A school built to sustain success
Barrington High School is one of the state’s larger and more academically robust public schools — the kind of ecosystem that can support big-stage athletics. The campus serves approximately 2,759 students in grades 9–12, with a student–teacher ratio around 16:1. Minority students make up roughly 44–45% of enrollment, and the school posts a graduation rate around 94%, according to PublicSchoolReview. Those numbers reflect a deep talent pool and a community that expects results.
Family fuel — and what comes next
Ploder’s model for that commitment started at home. “I saw how hard she worked every single day,” Charlie Ploder said of his older sister Berkeley, a standout who led Barrington volleyball deep into state brackets. “She was my mentor going into high school. I learned to work hard and that there will be times things don’t go your way. You have to learn from it and don’t let those things hold you back,” he said in Chicago Tribune.
Berkeley Ploder returned the favor in smaller, crucial moments. “Because our schedules rarely aligned — if I was home, he was at the gym, and if he was home, I was at practice — we would only see each other for short periods of time each day,” she said. “During those moments, I would always make it a point to check in with him, to ask how he’s doing academically and athletically. Even when he didn’t share much, I’d still offer bits of advice or perspective that might help him down the line,” she said in Chicago Tribune.
For his part, the senior captain is not done. “I set a lot of goals following my junior year for my senior year,” he said. “Every day, I was striving to get closer and closer to those goals. I’m completed some of them. I still have more to reach,” he said in Chicago Tribune.

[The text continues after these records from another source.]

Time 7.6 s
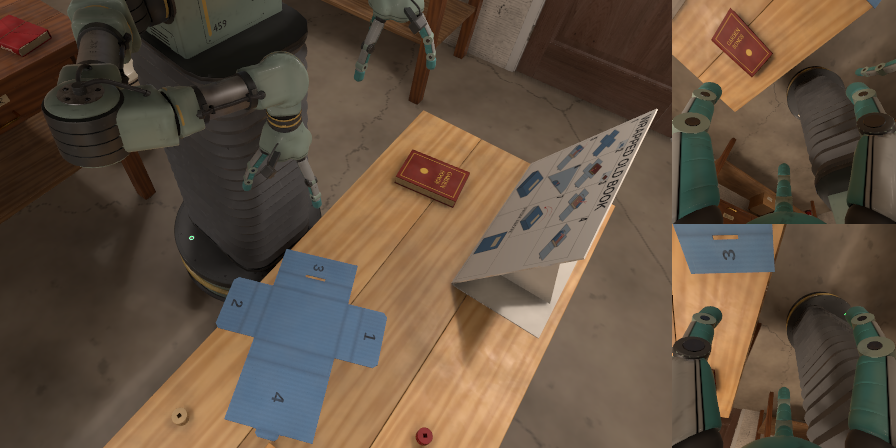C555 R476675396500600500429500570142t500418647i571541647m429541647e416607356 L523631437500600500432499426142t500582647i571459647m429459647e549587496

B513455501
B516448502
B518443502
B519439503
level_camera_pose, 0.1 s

The second-seeded Broncos already handled their opener 72–13 and are lined up for another test — including a home date against 15th-seeded Glenbrook South — on a bracket that rewards teams with staying power, as reported by MaxPreps, MyJournalCourier and Chicago Tribune. However far Barrington goes from here, Ploder’s transformation — from would-be slugger to quarterback’s shadow — suggests the Broncos will keep finding the right kind of contact at the right time.